First reaction to the text
My first reaction to the chapter was a sense of recognition. The description of the painter walking back and forth across the studio felt very close to how I experience digital design work. I am constantly zooming in to fix small details and then zooming out to question whether the whole still makes sense. The text gave me a clear image and language for this pattern, which made it feel both familiar and slightly exposed.
I also appreciated the distinction between How and Why, and the honesty about how easy it is to get stuck in the comfort of technique. It is always tempting to keep tweaking typography or spacing, because those tasks feel concrete and measurable. Asking whether the work still serves its purpose is a more uncomfortable question, and the chapter does not allow the reader to ignore it.
Translating the idea into layout
When I started planning the design, I decided to treat the layout itself as a way to express the movement between near and far. This is why the main text on the homepage is divided into sections that feel denser or more spacious. The “near” areas are slightly more compact, with a soft background that pulls the reader into the details. The “far” areas open up, with more white space and a calmer rhythm that encourages reflection.
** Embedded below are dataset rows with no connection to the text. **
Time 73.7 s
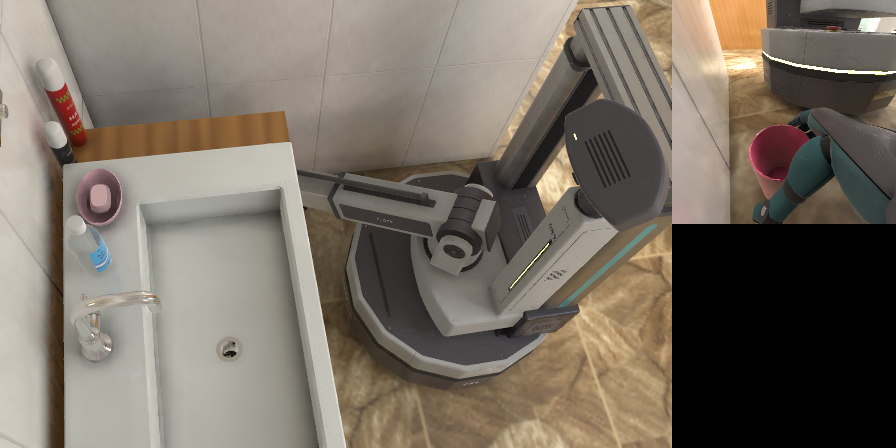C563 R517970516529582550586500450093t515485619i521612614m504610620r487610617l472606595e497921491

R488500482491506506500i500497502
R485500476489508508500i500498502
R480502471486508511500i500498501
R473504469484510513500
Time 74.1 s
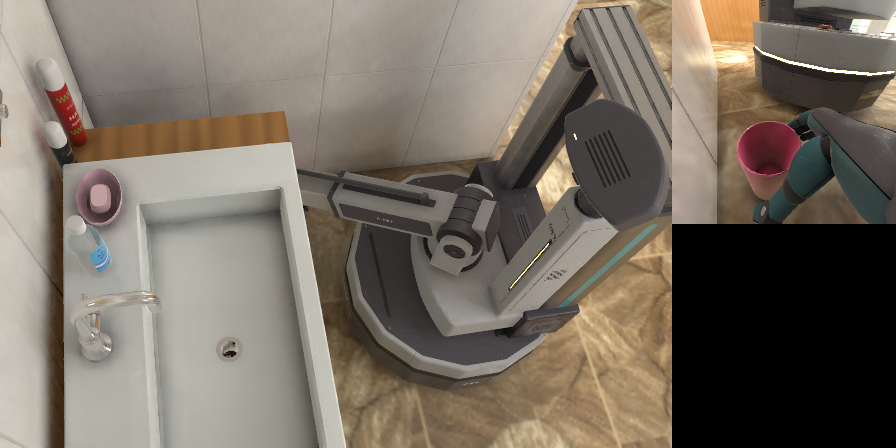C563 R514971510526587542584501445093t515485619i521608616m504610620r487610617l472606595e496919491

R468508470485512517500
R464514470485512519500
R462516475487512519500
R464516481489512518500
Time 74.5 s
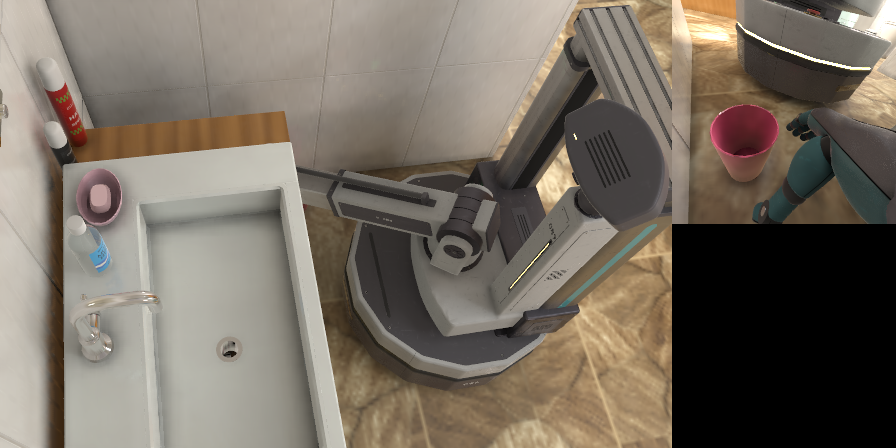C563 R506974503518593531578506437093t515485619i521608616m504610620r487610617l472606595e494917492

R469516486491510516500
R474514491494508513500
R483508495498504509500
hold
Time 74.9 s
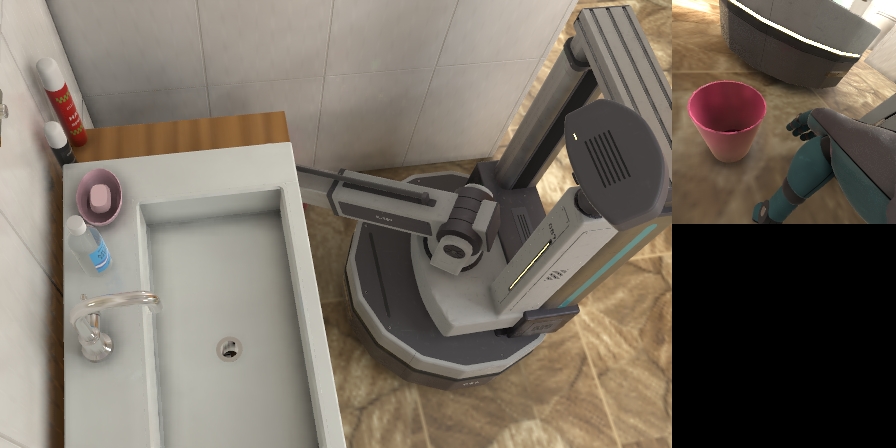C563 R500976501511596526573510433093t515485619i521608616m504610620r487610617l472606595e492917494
The choice of typefaces also supports this idea. Playfair Display, used for headings and the key quote, has a book-like feeling that fits the reflective, “Why” side of the work. Inter, used for the main body text, is efficient and neutral, which matches the practical, “How” side. Setting these two voices next to each other creates a small but deliberate tension that mirrors the internal dialogue described in the chapter.
Colour, mood and reading experience
For colour, I chose a restrained palette of charcoal, ivory and warm ochre. The neutral tones prioritise legibility and keep the focus on the words, while the ochre appears only in small accents, like a highlight or a brushstroke. This is my way of bringing some of the painterly metaphor into the page without using literal imagery.
Overall, my intention was to design a reading experience that feels like a sequence of breaths: moments of concentration followed by moments of release. If the reader senses that gentle shift as they move through the text, then the layout is quietly reinforcing the message of the chapter without needing to explain itself.
This page is written in my own words as a subjective response to “How and Why” by Frank Chimero.